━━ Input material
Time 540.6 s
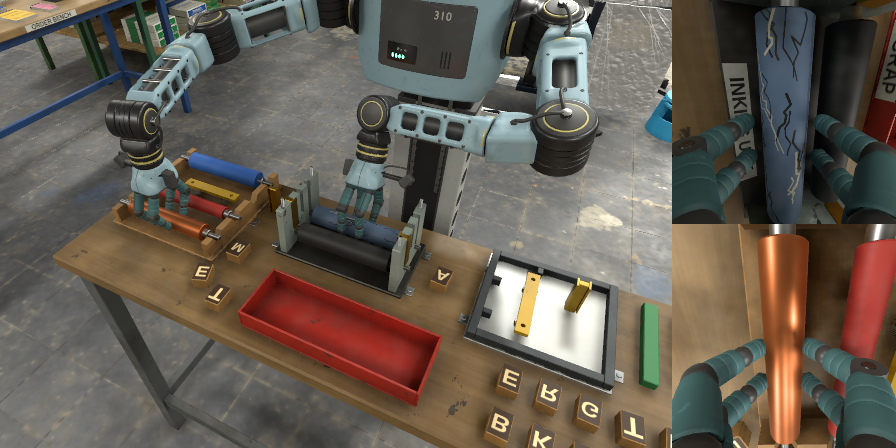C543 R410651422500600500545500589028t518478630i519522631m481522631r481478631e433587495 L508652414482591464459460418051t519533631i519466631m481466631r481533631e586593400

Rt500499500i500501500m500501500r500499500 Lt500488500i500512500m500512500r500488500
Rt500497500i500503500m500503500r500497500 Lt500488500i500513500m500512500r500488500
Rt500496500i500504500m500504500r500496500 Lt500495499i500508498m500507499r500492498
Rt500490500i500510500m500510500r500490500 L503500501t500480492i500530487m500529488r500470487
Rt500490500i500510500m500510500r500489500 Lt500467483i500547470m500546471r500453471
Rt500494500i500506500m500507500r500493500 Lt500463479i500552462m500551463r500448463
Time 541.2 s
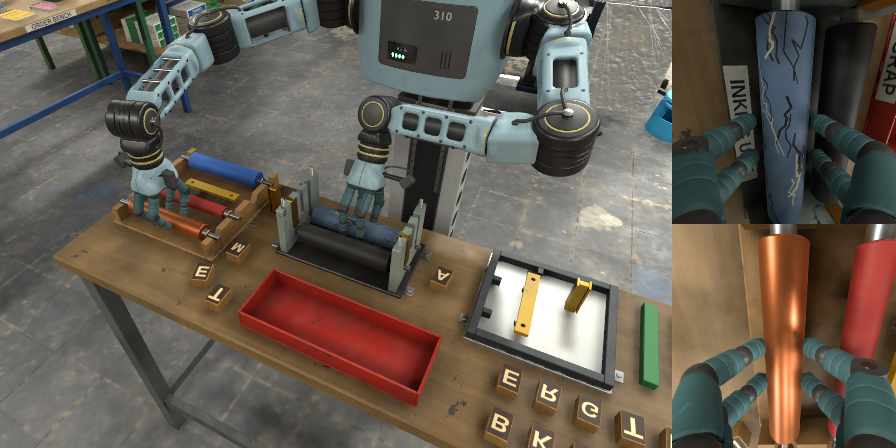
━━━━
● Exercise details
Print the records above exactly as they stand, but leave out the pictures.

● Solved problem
Time 540.6 s
C543 R410651422500600500545500589028t518478630i519522631m481522631r481478631e433587495 L508652414482591464459460418051t519533631i519466631m481466631r481533631e586593400

Rt500499500i500501500m500501500r500499500 Lt500488500i500512500m500512500r500488500
Rt500497500i500503500m500503500r500497500 Lt500488500i500513500m500512500r500488500
Rt500496500i500504500m500504500r500496500 Lt500495499i500508498m500507499r500492498
Rt500490500i500510500m500510500r500490500 L503500501t500480492i500530487m500529488r500470487
Rt500490500i500510500m500510500r500489500 Lt500467483i500547470m500546471r500453471
Rt500494500i500506500m500507500r500493500 Lt500463479i500552462m500551463r500448463
Time 541.2 s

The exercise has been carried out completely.